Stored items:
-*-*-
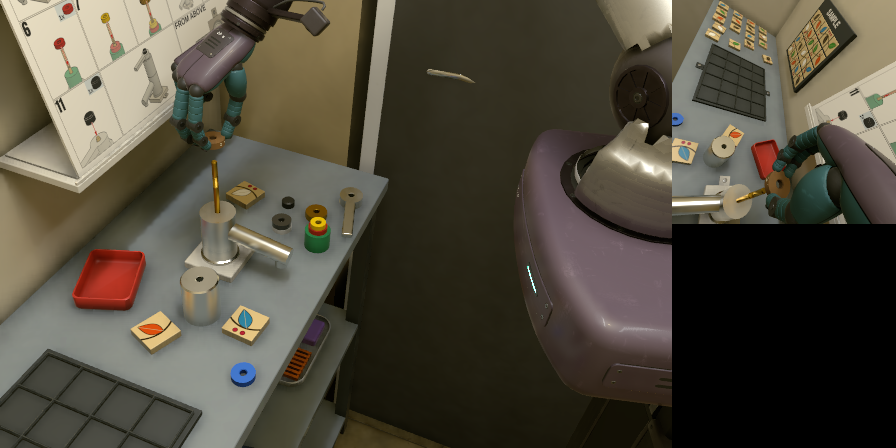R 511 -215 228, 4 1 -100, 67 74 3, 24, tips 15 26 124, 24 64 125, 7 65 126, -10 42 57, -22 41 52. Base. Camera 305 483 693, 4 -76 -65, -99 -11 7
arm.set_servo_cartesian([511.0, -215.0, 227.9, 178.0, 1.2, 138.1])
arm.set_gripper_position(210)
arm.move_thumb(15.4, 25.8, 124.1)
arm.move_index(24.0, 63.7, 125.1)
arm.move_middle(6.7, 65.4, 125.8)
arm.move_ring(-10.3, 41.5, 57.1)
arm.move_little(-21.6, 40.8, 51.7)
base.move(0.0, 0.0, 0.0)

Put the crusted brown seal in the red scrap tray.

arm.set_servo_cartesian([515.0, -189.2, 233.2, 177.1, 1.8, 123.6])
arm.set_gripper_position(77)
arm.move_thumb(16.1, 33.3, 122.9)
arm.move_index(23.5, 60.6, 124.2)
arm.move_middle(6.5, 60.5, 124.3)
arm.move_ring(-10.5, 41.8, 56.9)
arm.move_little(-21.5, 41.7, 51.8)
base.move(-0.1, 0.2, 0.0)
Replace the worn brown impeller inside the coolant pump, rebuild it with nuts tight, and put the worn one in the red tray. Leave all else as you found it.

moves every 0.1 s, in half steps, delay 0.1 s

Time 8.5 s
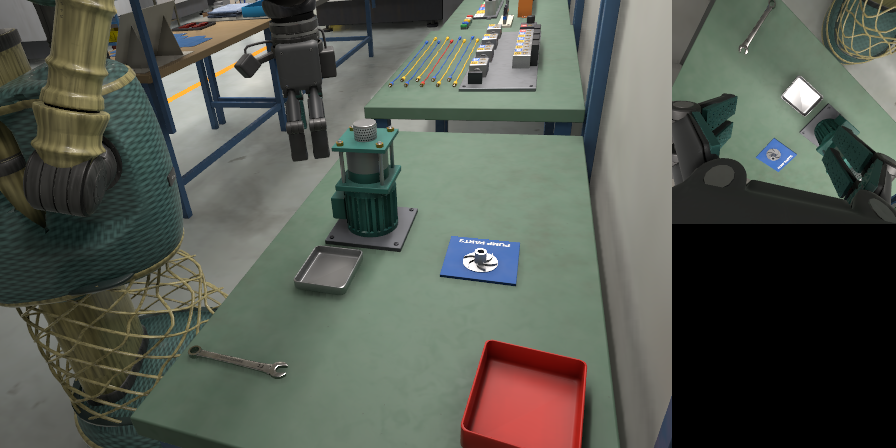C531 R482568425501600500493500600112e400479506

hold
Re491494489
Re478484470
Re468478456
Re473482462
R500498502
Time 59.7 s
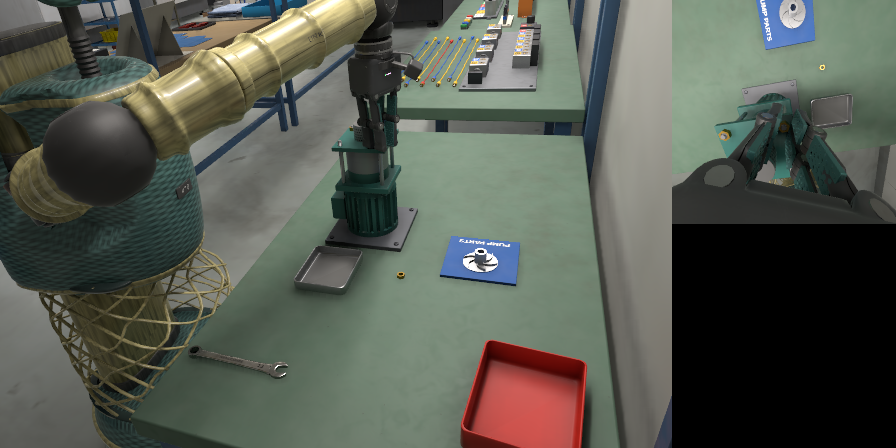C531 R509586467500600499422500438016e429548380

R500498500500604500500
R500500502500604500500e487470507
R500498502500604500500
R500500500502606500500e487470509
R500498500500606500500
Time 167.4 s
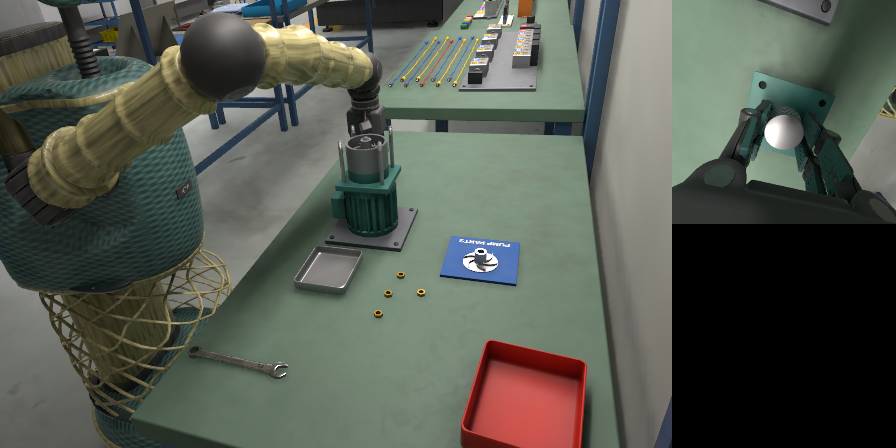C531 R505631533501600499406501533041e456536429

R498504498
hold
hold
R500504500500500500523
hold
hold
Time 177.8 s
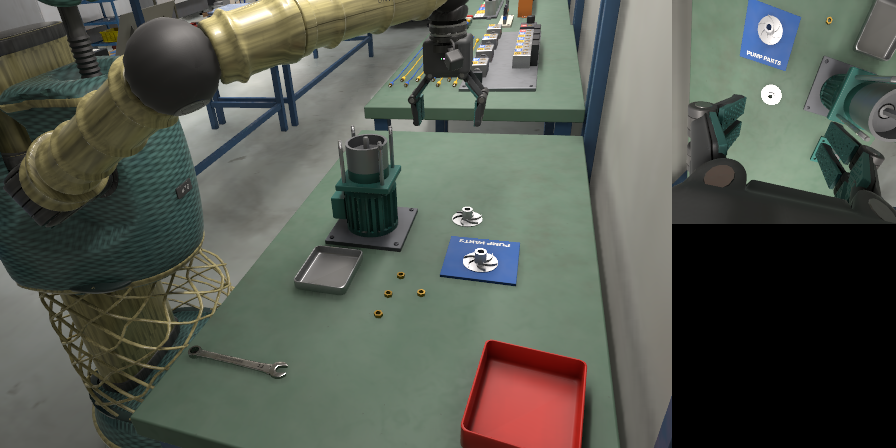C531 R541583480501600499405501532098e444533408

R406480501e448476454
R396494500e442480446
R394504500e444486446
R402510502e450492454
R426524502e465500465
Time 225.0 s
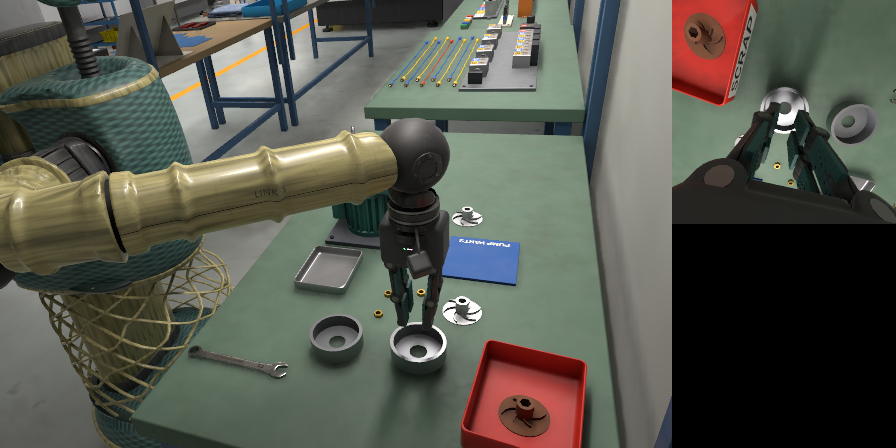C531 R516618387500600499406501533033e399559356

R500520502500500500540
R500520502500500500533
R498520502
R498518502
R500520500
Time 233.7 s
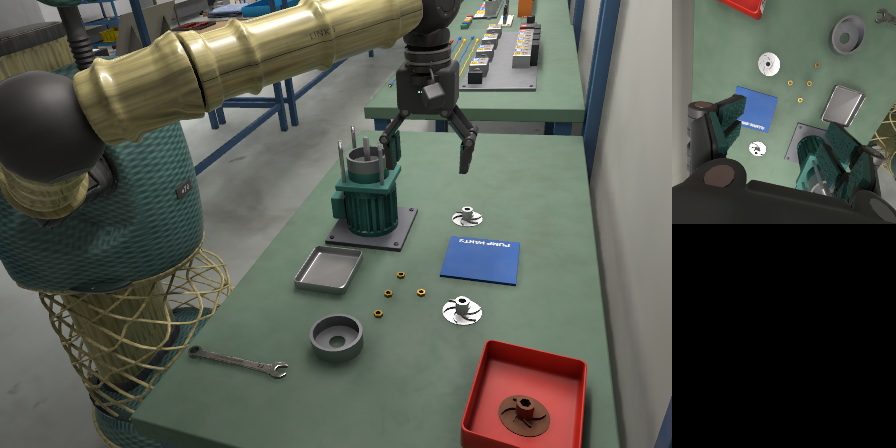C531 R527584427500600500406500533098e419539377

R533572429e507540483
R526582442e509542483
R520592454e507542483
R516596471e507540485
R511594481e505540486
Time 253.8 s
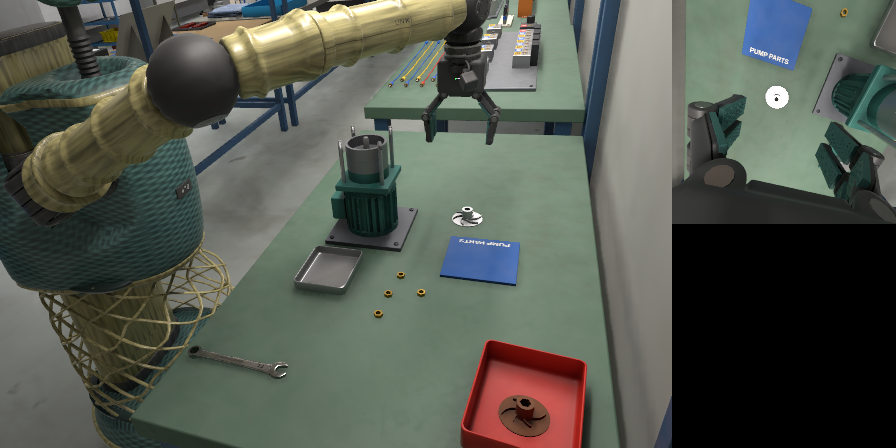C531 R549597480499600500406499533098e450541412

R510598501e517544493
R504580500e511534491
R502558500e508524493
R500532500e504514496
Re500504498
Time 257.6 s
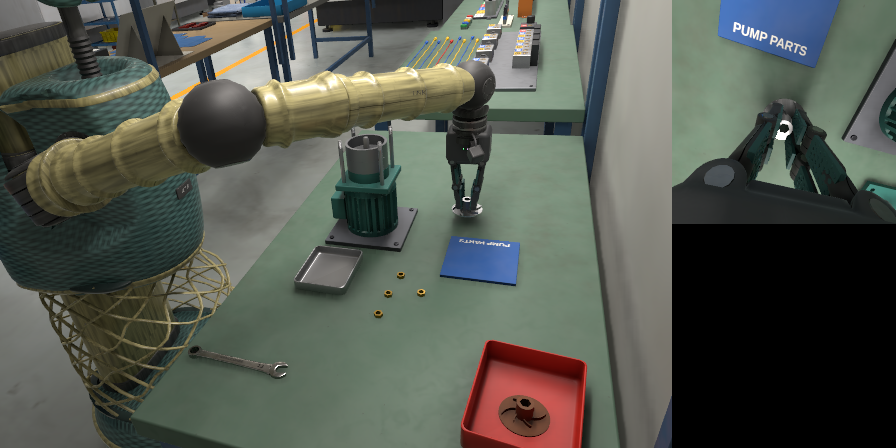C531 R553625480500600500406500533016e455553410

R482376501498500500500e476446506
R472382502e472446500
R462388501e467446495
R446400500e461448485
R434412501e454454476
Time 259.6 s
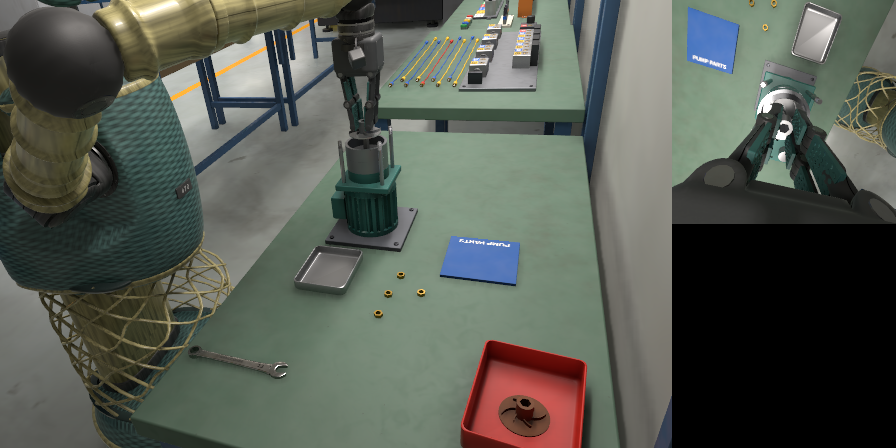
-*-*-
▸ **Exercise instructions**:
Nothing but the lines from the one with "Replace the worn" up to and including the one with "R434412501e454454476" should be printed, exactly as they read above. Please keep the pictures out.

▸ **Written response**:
Replace the worn brown impeller inside the coolant pump, rebuild it with nuts tight, and put the worn one in the red tray. Leave all else as you found it.

moves every 0.1 s, in half steps, delay 0.1 s

Time 8.5 s
C531 R482568425501600500493500600112e400479506

hold
Re491494489
Re478484470
Re468478456
Re473482462
R500498502
Time 59.7 s
C531 R509586467500600499422500438016e429548380

R500498500500604500500
R500500502500604500500e487470507
R500498502500604500500
R500500500502606500500e487470509
R500498500500606500500
Time 167.4 s
C531 R505631533501600499406501533041e456536429

R498504498
hold
hold
R500504500500500500523
hold
hold
Time 177.8 s
C531 R541583480501600499405501532098e444533408

R406480501e448476454
R396494500e442480446
R394504500e444486446
R402510502e450492454
R426524502e465500465
Time 225.0 s
C531 R516618387500600499406501533033e399559356

R500520502500500500540
R500520502500500500533
R498520502
R498518502
R500520500
Time 233.7 s
C531 R527584427500600500406500533098e419539377

R533572429e507540483
R526582442e509542483
R520592454e507542483
R516596471e507540485
R511594481e505540486
Time 253.8 s
C531 R549597480499600500406499533098e450541412

R510598501e517544493
R504580500e511534491
R502558500e508524493
R500532500e504514496
Re500504498
Time 257.6 s
C531 R553625480500600500406500533016e455553410

R482376501498500500500e476446506
R472382502e472446500
R462388501e467446495
R446400500e461448485
R434412501e454454476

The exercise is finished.